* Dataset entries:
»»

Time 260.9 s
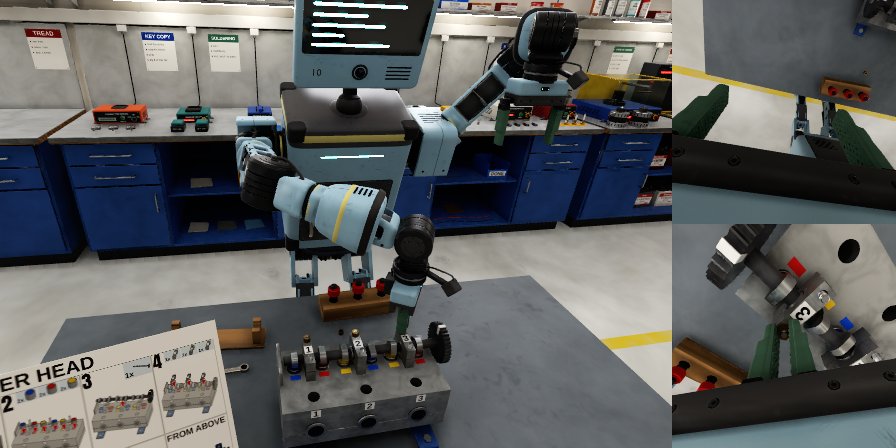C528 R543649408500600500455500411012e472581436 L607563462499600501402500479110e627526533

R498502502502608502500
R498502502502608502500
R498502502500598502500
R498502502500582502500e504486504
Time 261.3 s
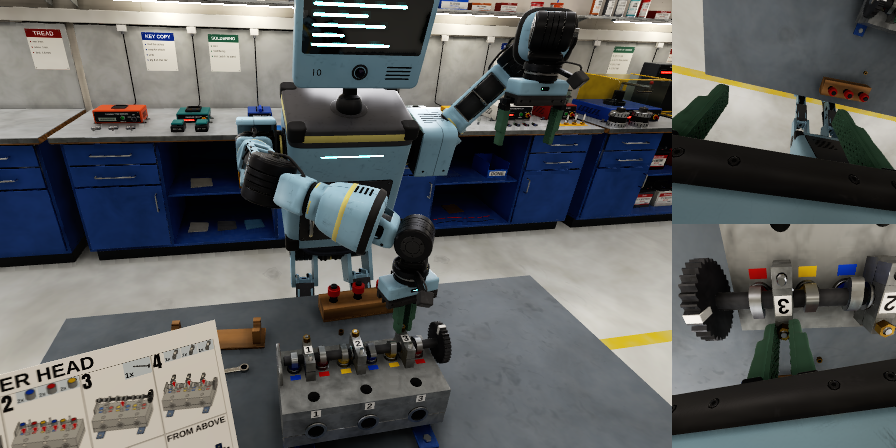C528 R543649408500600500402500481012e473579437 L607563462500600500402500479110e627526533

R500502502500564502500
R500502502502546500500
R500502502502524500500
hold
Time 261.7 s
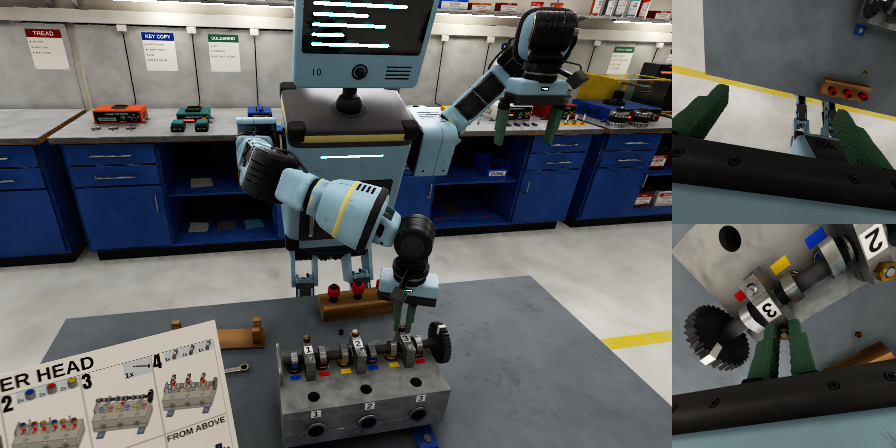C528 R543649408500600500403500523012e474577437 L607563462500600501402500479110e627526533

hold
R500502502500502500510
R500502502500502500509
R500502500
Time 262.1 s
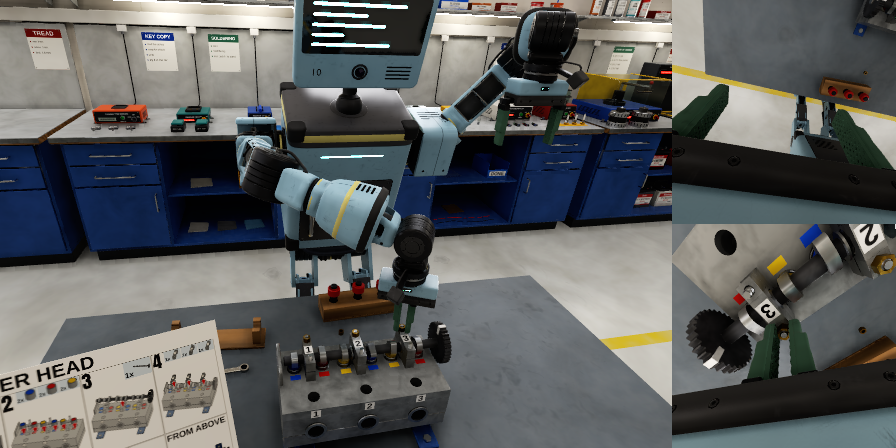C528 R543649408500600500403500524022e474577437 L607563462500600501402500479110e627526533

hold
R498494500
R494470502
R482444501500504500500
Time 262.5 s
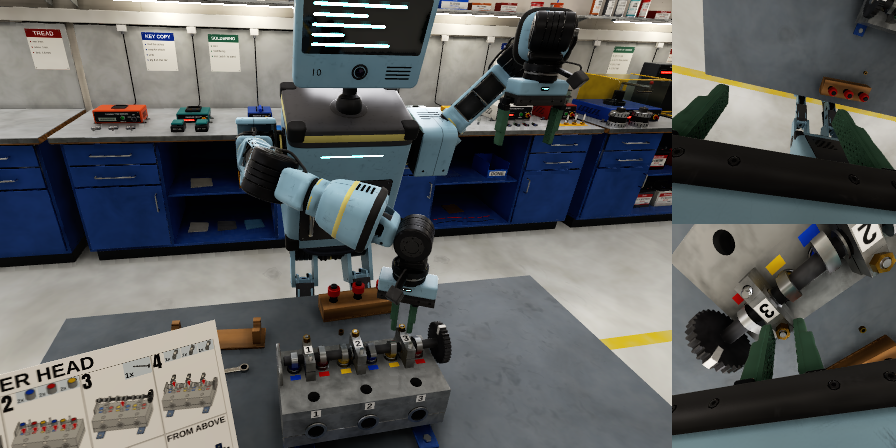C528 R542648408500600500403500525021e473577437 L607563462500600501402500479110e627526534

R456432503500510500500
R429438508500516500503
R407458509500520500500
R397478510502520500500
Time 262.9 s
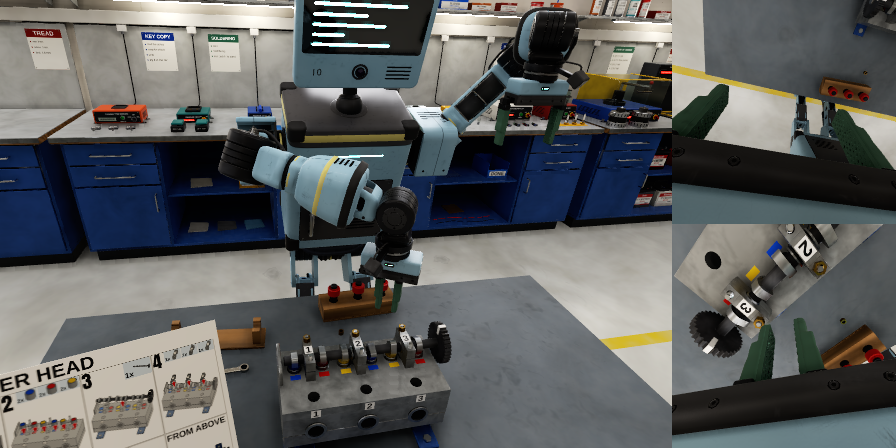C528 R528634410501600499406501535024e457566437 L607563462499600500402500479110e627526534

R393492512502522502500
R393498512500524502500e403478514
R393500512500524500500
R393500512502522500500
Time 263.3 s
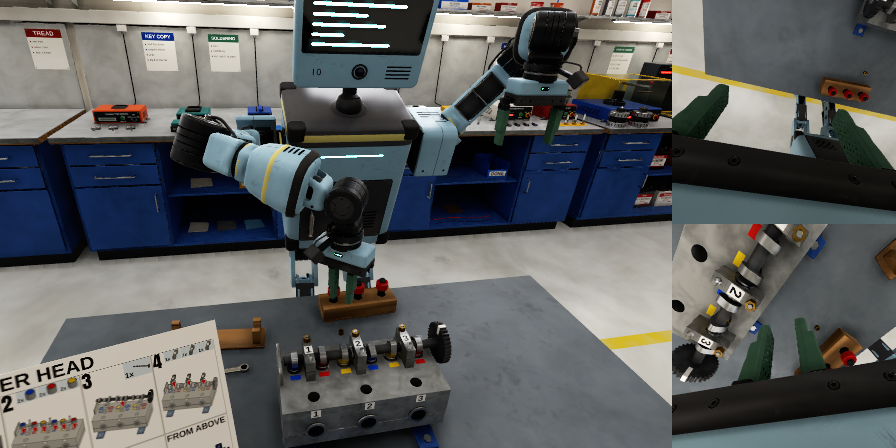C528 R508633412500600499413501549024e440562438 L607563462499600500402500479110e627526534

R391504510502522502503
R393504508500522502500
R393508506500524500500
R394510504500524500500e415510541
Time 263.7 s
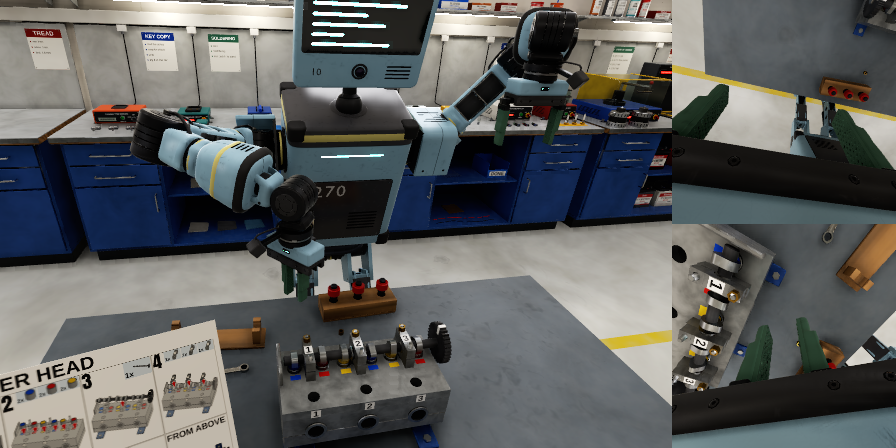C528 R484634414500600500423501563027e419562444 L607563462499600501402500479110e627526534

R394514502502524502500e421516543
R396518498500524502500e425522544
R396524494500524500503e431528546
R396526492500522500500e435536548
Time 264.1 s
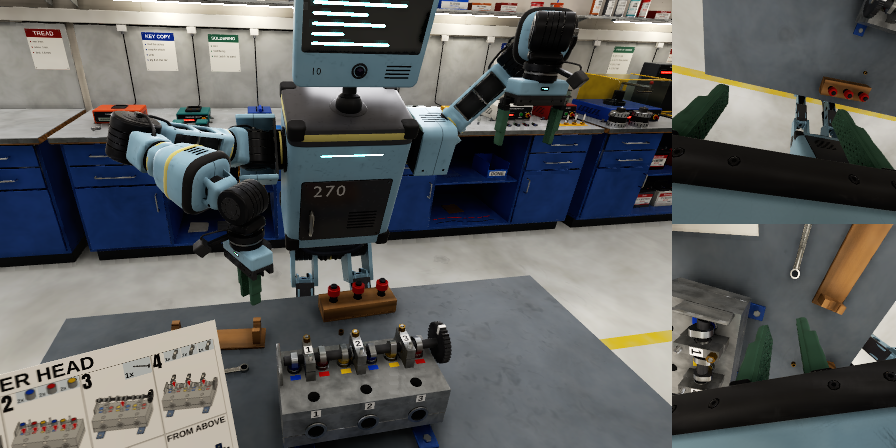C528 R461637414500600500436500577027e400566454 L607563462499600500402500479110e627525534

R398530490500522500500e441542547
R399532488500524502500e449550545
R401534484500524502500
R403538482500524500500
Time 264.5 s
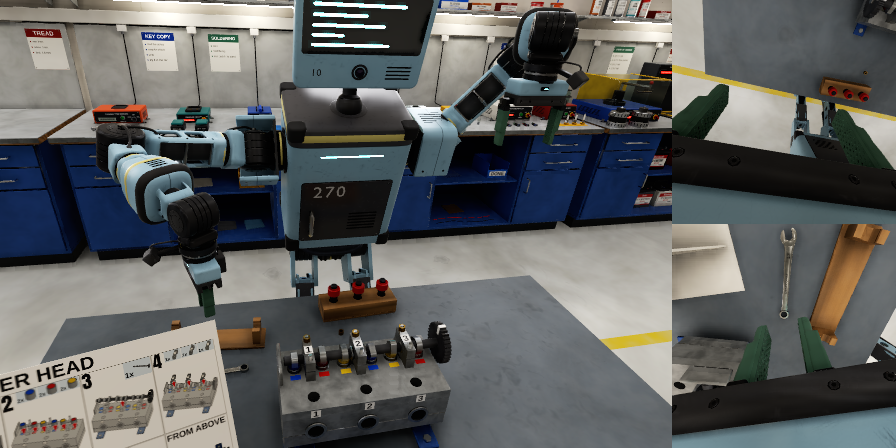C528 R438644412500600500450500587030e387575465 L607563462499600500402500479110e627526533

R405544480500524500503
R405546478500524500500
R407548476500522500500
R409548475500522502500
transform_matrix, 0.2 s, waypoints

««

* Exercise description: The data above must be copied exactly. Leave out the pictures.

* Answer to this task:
Time 260.9 s
C528 R543649408500600500455500411012e472581436 L607563462499600501402500479110e627526533

R498502502502608502500
R498502502502608502500
R498502502500598502500
R498502502500582502500e504486504
Time 261.3 s
C528 R543649408500600500402500481012e473579437 L607563462500600500402500479110e627526533

R500502502500564502500
R500502502502546500500
R500502502502524500500
hold
Time 261.7 s
C528 R543649408500600500403500523012e474577437 L607563462500600501402500479110e627526533

hold
R500502502500502500510
R500502502500502500509
R500502500
Time 262.1 s
C528 R543649408500600500403500524022e474577437 L607563462500600501402500479110e627526533

hold
R498494500
R494470502
R482444501500504500500
Time 262.5 s
C528 R542648408500600500403500525021e473577437 L607563462500600501402500479110e627526534

R456432503500510500500
R429438508500516500503
R407458509500520500500
R397478510502520500500
Time 262.9 s
C528 R528634410501600499406501535024e457566437 L607563462499600500402500479110e627526534

R393492512502522502500
R393498512500524502500e403478514
R393500512500524500500
R393500512502522500500
Time 263.3 s
C528 R508633412500600499413501549024e440562438 L607563462499600500402500479110e627526534

R391504510502522502503
R393504508500522502500
R393508506500524500500
R394510504500524500500e415510541
Time 263.7 s
C528 R484634414500600500423501563027e419562444 L607563462499600501402500479110e627526534

R394514502502524502500e421516543
R396518498500524502500e425522544
R396524494500524500503e431528546
R396526492500522500500e435536548
Time 264.1 s
C528 R461637414500600500436500577027e400566454 L607563462499600500402500479110e627525534

R398530490500522500500e441542547
R399532488500524502500e449550545
R401534484500524502500
R403538482500524500500
Time 264.5 s
C528 R438644412500600500450500587030e387575465 L607563462499600500402500479110e627526533

R405544480500524500503
R405546478500524500500
R407548476500522500500
R409548475500522502500
transform_matrix, 0.2 s, waypoints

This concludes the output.